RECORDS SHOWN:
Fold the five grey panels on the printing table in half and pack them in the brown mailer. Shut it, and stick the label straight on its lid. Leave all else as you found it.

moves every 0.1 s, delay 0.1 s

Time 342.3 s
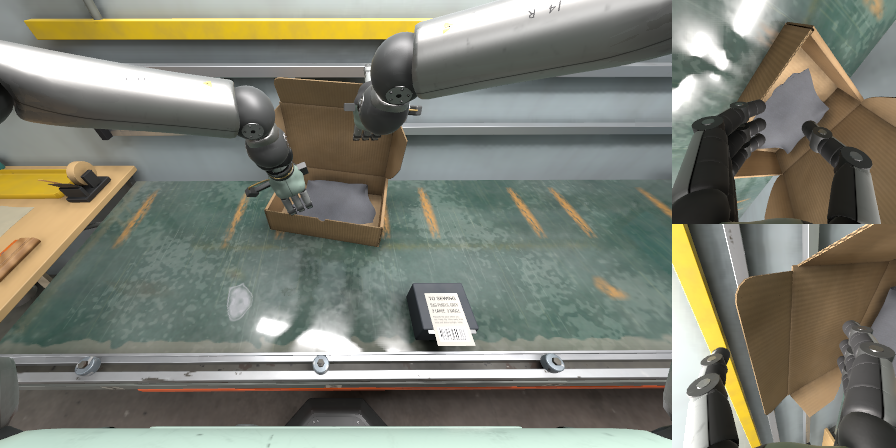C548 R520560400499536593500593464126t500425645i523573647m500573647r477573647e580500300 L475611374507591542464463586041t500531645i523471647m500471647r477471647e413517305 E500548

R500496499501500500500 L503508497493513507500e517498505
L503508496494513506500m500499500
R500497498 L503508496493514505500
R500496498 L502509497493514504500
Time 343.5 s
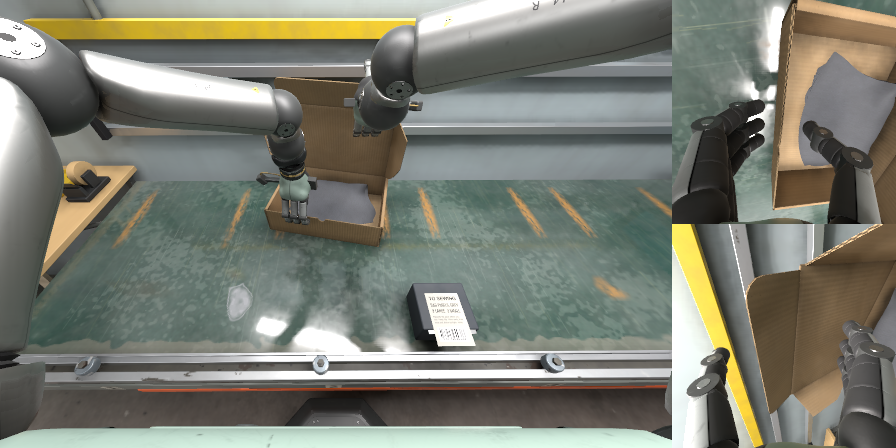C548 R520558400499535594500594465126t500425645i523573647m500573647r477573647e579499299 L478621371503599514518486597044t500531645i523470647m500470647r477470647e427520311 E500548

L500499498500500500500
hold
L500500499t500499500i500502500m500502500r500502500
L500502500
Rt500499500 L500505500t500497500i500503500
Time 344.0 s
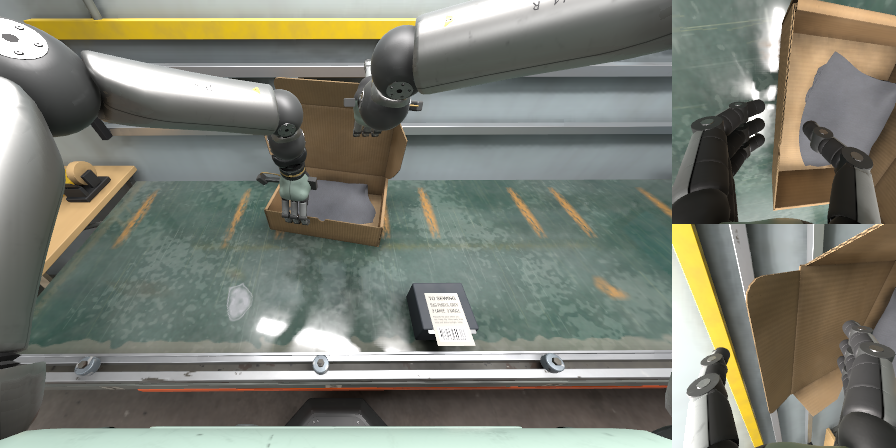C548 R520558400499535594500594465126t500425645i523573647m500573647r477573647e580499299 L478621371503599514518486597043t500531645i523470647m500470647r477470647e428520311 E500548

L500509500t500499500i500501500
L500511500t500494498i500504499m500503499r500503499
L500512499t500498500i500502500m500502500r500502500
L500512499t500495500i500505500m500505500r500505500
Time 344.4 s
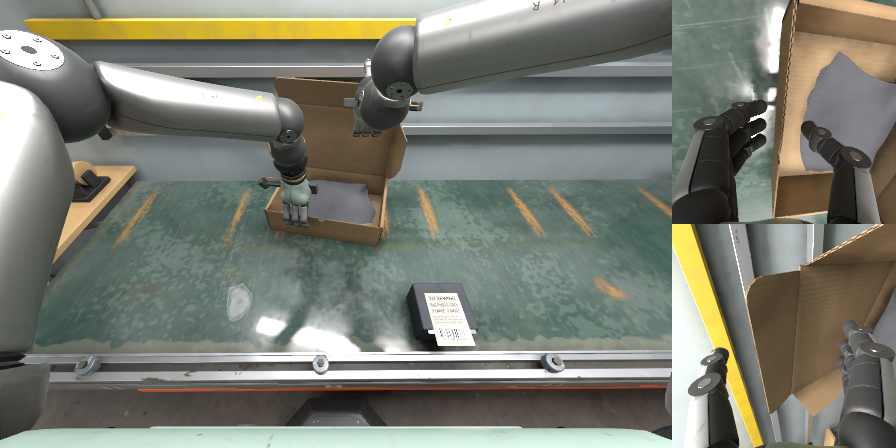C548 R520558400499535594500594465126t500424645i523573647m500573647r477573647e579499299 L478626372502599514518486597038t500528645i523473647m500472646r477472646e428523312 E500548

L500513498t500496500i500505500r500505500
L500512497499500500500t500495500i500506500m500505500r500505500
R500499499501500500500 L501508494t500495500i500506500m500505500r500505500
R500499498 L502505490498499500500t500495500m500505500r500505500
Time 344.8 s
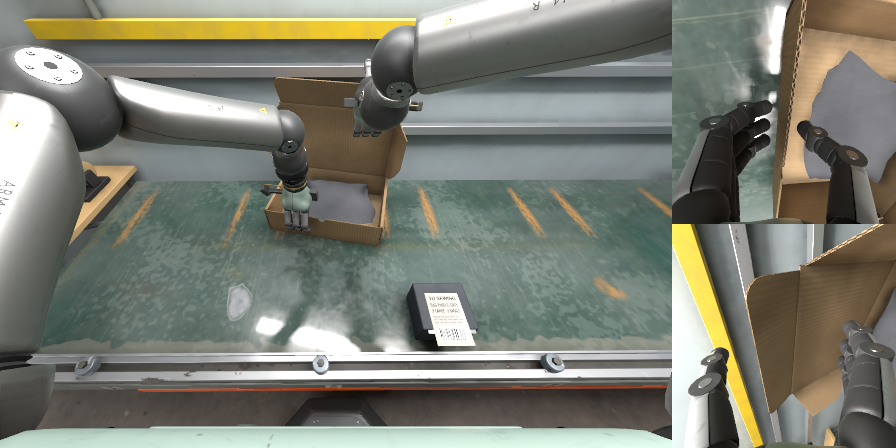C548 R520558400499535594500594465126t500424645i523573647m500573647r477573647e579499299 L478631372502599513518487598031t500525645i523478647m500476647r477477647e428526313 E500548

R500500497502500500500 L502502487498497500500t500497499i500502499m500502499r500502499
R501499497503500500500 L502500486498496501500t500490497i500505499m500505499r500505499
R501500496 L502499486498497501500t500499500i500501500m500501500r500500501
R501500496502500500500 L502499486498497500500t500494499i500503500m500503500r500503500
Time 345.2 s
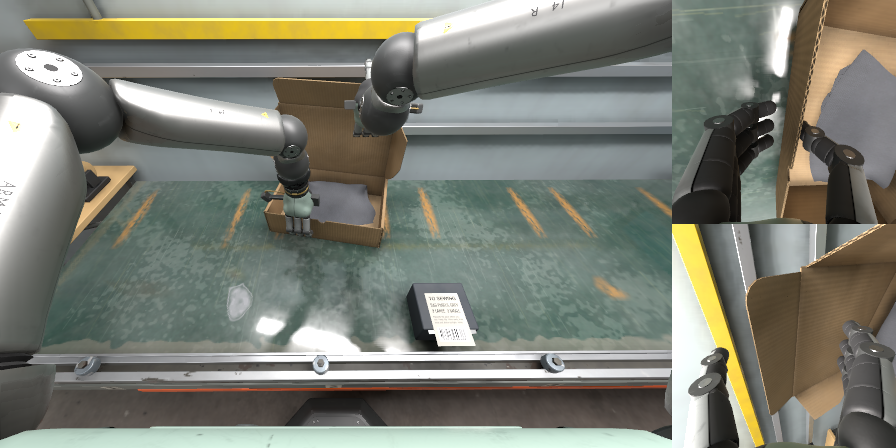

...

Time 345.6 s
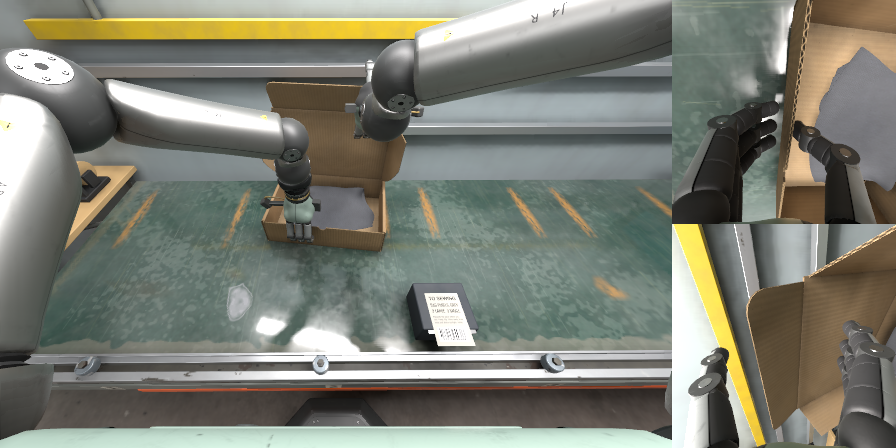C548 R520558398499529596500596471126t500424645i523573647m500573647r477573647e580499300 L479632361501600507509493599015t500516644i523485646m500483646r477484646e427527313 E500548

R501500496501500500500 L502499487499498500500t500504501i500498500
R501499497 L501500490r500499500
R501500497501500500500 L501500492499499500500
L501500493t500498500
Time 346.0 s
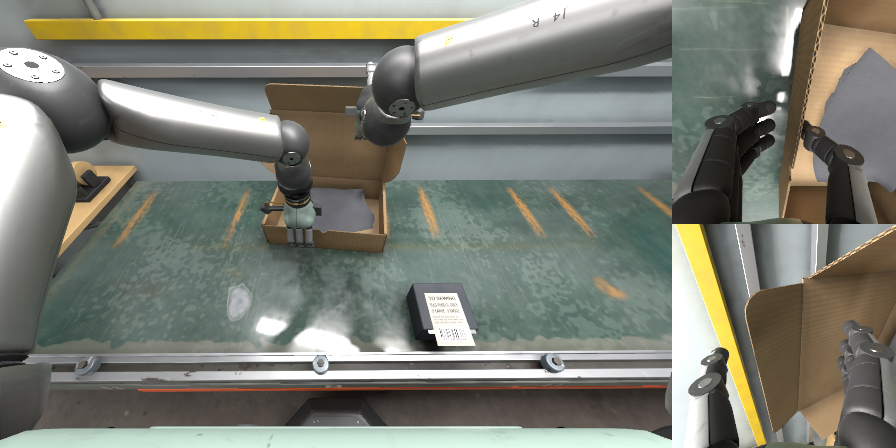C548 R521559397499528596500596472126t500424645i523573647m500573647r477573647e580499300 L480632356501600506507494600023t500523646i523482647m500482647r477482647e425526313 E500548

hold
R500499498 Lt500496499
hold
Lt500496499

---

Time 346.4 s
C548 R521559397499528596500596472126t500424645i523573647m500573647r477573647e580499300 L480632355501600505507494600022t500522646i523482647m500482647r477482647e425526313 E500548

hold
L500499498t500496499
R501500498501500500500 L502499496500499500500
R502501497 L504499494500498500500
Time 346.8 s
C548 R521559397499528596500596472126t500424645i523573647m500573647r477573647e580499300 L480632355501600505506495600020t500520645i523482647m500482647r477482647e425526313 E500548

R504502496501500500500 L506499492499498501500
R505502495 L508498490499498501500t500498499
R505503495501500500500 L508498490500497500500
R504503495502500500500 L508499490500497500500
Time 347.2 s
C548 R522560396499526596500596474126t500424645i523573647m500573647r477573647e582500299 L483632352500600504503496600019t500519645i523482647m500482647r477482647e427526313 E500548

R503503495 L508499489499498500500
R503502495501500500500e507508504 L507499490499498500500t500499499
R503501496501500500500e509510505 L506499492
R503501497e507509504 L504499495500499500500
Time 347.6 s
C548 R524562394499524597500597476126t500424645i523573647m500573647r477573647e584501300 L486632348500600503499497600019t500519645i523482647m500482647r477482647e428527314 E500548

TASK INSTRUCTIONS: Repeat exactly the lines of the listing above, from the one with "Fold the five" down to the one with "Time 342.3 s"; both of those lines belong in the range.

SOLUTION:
Fold the five grey panels on the printing table in half and pack them in the brown mailer. Shut it, and stick the label straight on its lid. Leave all else as you found it.

moves every 0.1 s, delay 0.1 s

Time 342.3 s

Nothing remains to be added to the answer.